- The province of Africa within the Roman Empire
- Capital: Zama Regia, Utica, then Carthago
- Historical era: Classical antiquity, Late antiquity, Early Middle Ages
- • Established after the Third Punic War: 146 BC
- • Vandal Conquest of Carthage: 439 AD
- • Byzantine reconquest by Vandalic War: 534
- • Reorganization into the Exarchate: 591
- • Fall of Carthage: 698
| Preceded by | Succeeded by |
| / Ancient Carthage; / Numidia | Vandal Kingdom / ; Ifriqiya / |
- Today part of: Tunisia; Libya; Algeria;

= Africa (Roman province) =

Roman province in North Africa

Africa was a Roman province on the northern coast of the continent of Africa. It was established in 146 BC, following the Roman Republic's conquest of Carthage in the Third Punic War. It roughly comprised the territory of present-day Tunisia, the northeast of Algeria, and the coast of western Libya along the Gulf of Sidra. The territory was originally and still is inhabited by Berbers, known in Latin as the Numidae and Maurii, indigenous to all of North Africa west of Egypt. In the 9th century BC, Semitic-speaking Phoenicians from the Levant built coastal settlements across the Mediterranean to support and expand their shipping networks. In the 8th century BC, the settlement of Carthage became the predominant Phoenician colony. Rome began expanding into Africa after annexing Carthage in 146 BC at the end of the Punic Wars, and into Numidia from 25 BC, establishing Roman colonies in the region.

Africa was one of the wealthiest provinces in the Roman Empire, second only to Italy. It was said that Africa fed the Roman populace for eight months of the year, while Egypt provided the remaining four months' supply.

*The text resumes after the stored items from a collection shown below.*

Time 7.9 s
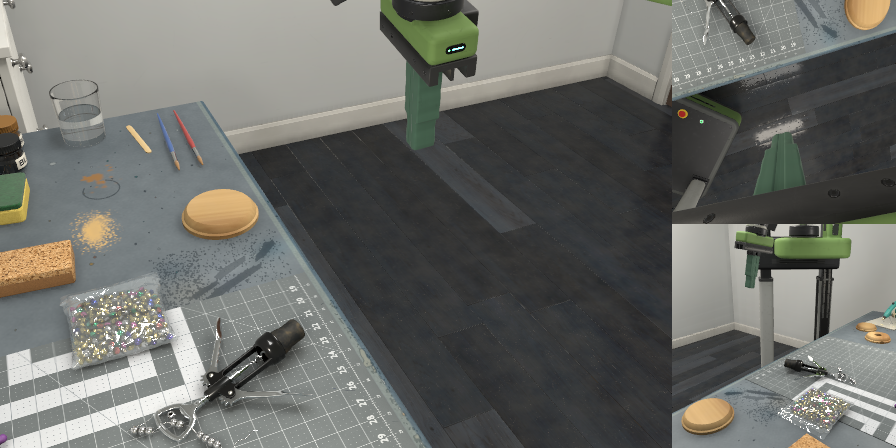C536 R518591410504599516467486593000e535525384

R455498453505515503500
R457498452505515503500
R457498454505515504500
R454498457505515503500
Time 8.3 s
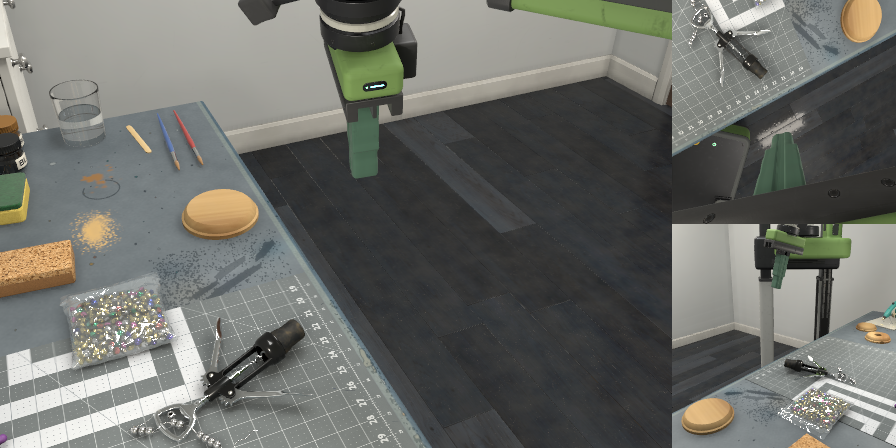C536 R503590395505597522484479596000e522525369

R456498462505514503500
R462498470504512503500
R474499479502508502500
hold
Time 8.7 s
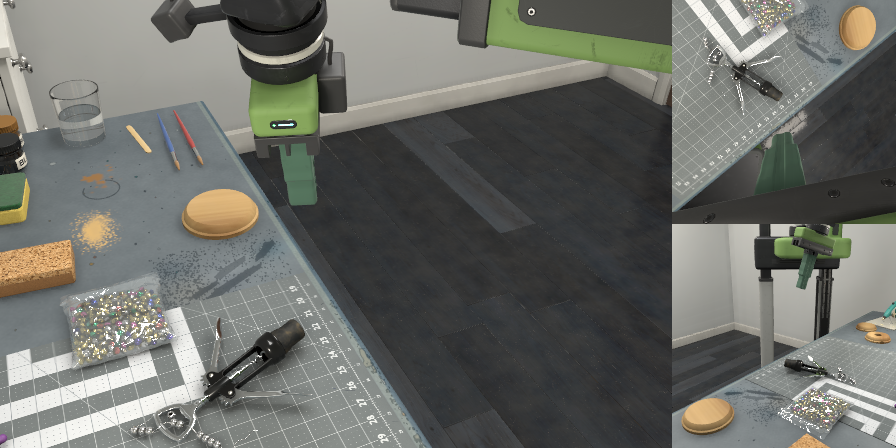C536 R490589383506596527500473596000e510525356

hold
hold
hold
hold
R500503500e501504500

The area east of the Fossa Regia was fully Romanized with one third of the population made of Italian colonists and their descendants, the other two thirds were Romanized Berbers, who were all Christians and nearly all Latin speaking.

The Roman Empire during the reign of Hadrian (ruled 117–138 AD), showing the senatorial province of Africa Proconsularis (E. Algeria/Tunisia/Tripolitania). 1 legion deployed in 125

== History ==

Rome's first province in North Africa was established by the Roman Republic in 146 BC, following its conquest of Carthage by Scipio Aemilianus in the Third Punic War.

Utica, which had sided with Rome against Carthage, was made the administrative capital. The remaining territory was left in the domain of the Berber Numidian king Massinissa. At this time, the Roman policy in Africa appears to have been to prevent a rival great power rising in Western North Africa.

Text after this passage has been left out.